Zusätzlich befasst sich die Branche mit der Entwicklung innovativer Anwendungen in der Edge-AI, die eine hohe Parallelverarbeitung und geringe Latenzzeiten ermöglichen sollen. Bedeutende Unternehmen wie Intel, IBM und andere Forschungseinrichtungen investieren stark in diese Technologie, die mittelfristig in Bereichen wie Robotik, Medizintechnik und autonomen Systemen zum Einsatz kommen könnte, wie techzeitgeist.de prognostiziert.
Obwohl es Entwicklungen wie die von Intel und dessen Loihi-Chip gibt, der speziell für Edge-Computing-Anwendungen optimiert ist, stehen der Verbreitung neuromorpher Systeme Herausforderungen wie hohe Produktionskosten und die Notwendigkeit, geeignete Software zu entwickeln, im Wege.

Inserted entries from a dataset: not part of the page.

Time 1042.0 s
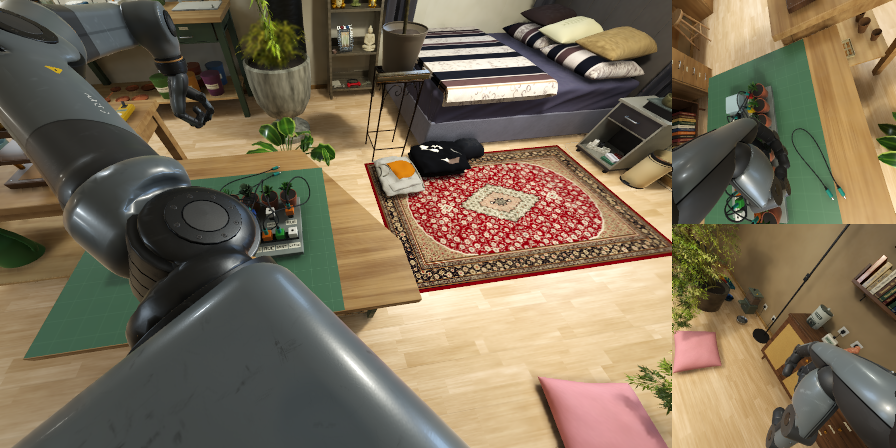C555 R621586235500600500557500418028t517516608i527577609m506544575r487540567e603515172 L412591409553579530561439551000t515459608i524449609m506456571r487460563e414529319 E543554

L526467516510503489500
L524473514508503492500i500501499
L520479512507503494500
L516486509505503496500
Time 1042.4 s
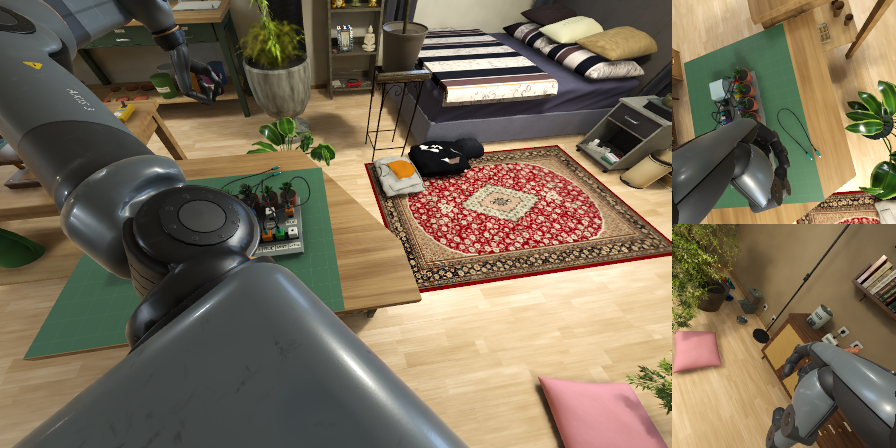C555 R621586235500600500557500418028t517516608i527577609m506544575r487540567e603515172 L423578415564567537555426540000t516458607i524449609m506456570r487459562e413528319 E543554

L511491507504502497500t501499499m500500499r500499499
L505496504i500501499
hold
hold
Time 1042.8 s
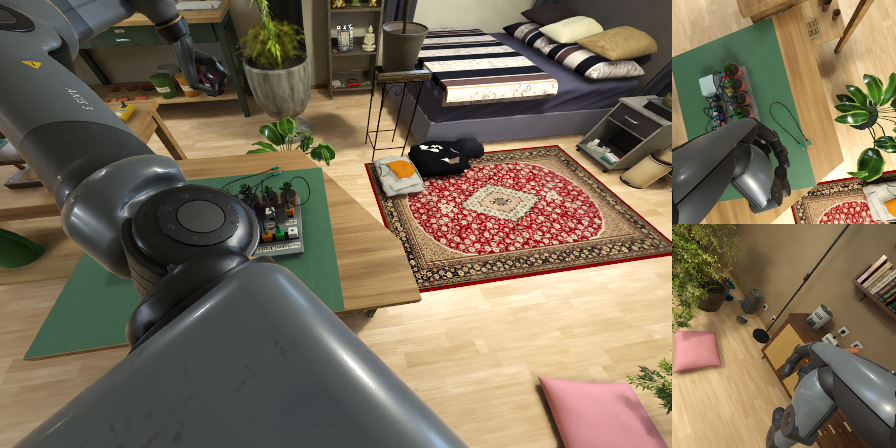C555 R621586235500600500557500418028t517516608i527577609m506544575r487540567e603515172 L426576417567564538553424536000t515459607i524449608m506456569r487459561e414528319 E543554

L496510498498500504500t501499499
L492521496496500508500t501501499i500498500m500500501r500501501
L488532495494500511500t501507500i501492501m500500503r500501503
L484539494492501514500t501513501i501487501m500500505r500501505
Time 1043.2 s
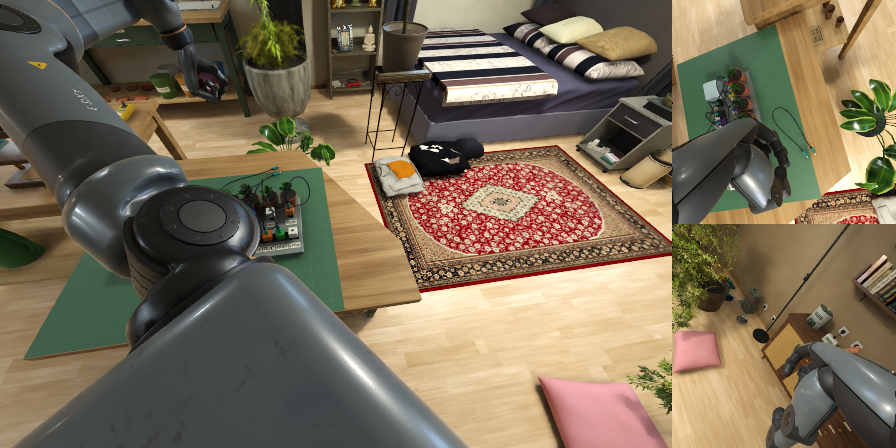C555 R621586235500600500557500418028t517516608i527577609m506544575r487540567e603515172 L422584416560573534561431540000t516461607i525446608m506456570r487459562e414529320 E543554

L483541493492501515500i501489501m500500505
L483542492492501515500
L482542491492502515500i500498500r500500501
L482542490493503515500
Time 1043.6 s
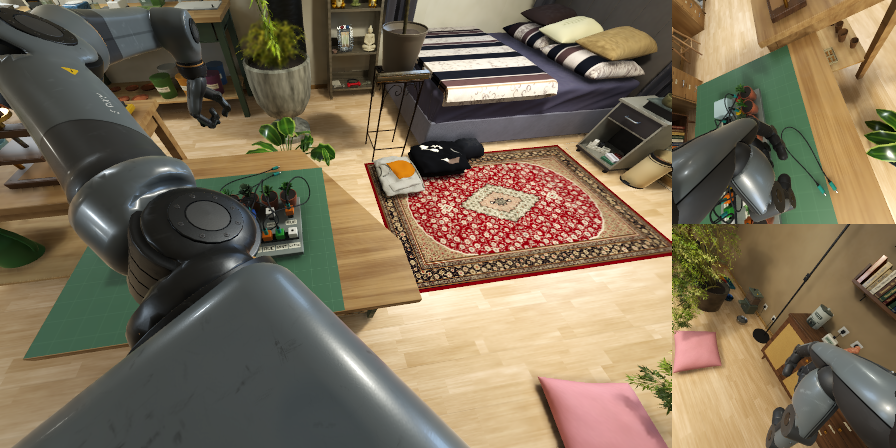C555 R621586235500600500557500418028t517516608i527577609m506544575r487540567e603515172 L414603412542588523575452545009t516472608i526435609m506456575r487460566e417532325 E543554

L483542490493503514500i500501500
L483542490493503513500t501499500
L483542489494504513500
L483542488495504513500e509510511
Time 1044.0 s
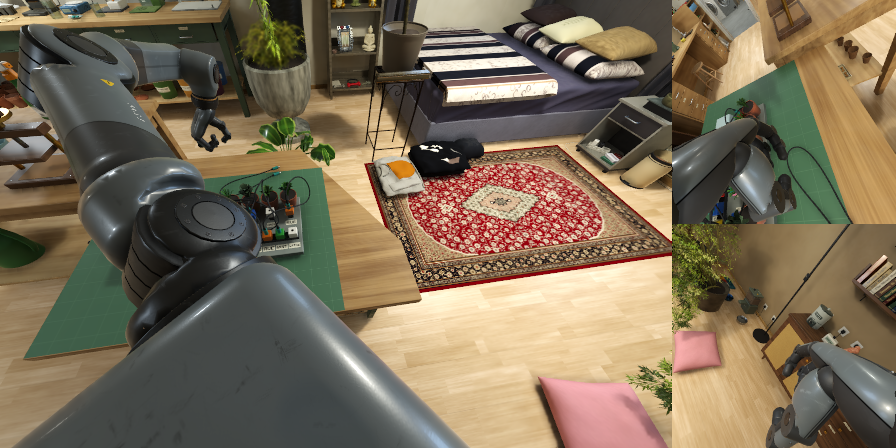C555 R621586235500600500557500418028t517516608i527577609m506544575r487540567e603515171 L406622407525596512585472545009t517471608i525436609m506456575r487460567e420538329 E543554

Prognosen zeigen, dass bis 2025 erste neuromorphe Chips verfügbar sein könnten, die jedoch aufgrund bestehender Hürden nicht ohne Weiteres in den Massenmarkt integriert werden können.
Die Entwicklungen in der neuromorphen Computertechnologie vorangetrieben von der Universität Greifswald und unterstützt durch Kooperationen mit Instituten wie dem Max-Planck-Institut für die Wissenschaft des Lichts und dem International Iberian Nanotechnology Laboratory, stellen einen bedeutenden Fortschritt dar, der nicht nur die Informatik revolutionieren könnte, sondern auch Auswirkungen auf viele andere Industrien haben wird.